The Trump administration has attempted to expand the use of Expedited Removal for undocumented migrants in the United States. This is currently being litigated in Federal Court and a preliminary injunction has been issued on the expanded powers. While the information above is currently correct, it could be that there are changes to the use and availability of Expedited Removal soon.
You will likely be found inadmissible under Section 212(a)(9)(A) of the INA and receive a five-year ban on re-entering the United States if you are deported by Expedited Removal. Under some circumstances it is possible to have a longer or even permanent ban on re-entering the United States. It is not possible to appeal this ban.
If you attempt to enter the United States at a designated port of entry such as an airport and the CBP officer determines that you should be deported by Expedited Removal you may be ‘lucky’ enough to be given the opportunity to voluntarily withdraw your application to enter the United States and return to the country from which you came. The CBP officer has discretion to allow you to do this but if you find yourself in this position you could ask the officer if voluntary return is possible. If you are able to voluntarily return, then you will not have an order of removal on your immigration record. This means you should not receive a re-entry ban and should be allowed to attempt to enter again once you have obtained the appropriate valid visa.

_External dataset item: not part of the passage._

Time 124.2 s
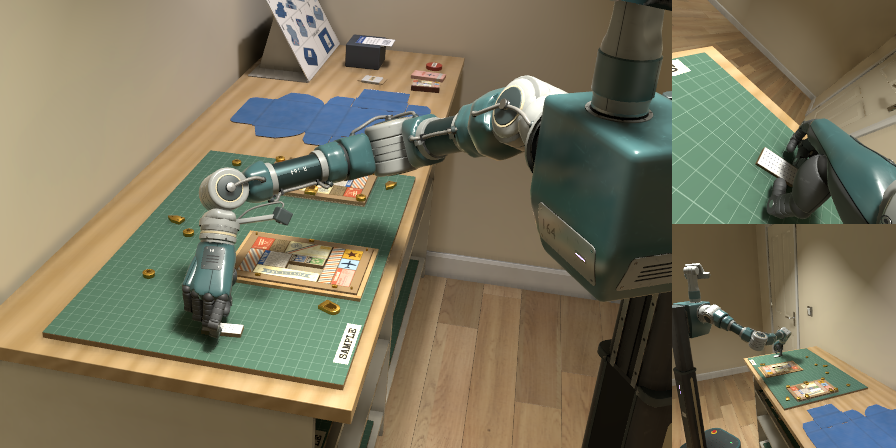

Those deported via Expedited Removal have the option of filing Form I-212 to ‘waive’ (ignore for the purpose of allowing someone to enter the United States) their entry ban. You only need to waive a re-entry ban if it is still in effect. If the time of the ban has elapsed by the time of your next planned trip to the United States.
While Form I-212 is relatively straight forward it does have a current processing time (at time of writing) of between six and eight months. It also has a filing fee of $930. If successful, you will be able to apply for a new visa and travel to the United States again without being hindered by your ban.
CONSENT TO REAPPLY AT AN EMBASSY OR CONSULATE
I usually advise my clients not to file the I-212. It is possible to request a Consular officer at a US Embassy or Consulate to submit an ‘ARIS Waiver Request’ during a visa application. In this way you may be able to receive ‘Consent to Reapply’ for admission to the United States and have your re-entry ban waived. The benefit of this is there is no filing fee so clients immediately save the $930 filing fee (although there is still a visa fee). These requests are also much quicker than the processing time of an I-212 with expedited requests being approved within a couple of weeks and normal requests taking only a couple of months.
The downsides to applying via an Embassy or a Consulate are that some Consular Officers are not familiar with this procedure as the majority of people use the Form I-212 (as many applicants are not aware of the possibility of doing this at a visa application) and that the Consular Officer may use their discretion as to whether they make the ARIS Waiver Request on your behalf. This means that if you file form I-212 you certainly will have an adjudicator from USCIS take a look at your case but this might not be the case if you attempt to have your re-entry ban waived via an Embassy or Consulate. In both cases there is no guarantee that your re-entry ban will be waived.
Expedited Removal is being used more and more frequently as a discretionary tool to deport people from the United States. Often the consequences of being deported this way are a re-entry ban. It is possible to have a re-entry ban waived so that you can go to the United States without having to wait for the ban to elapse.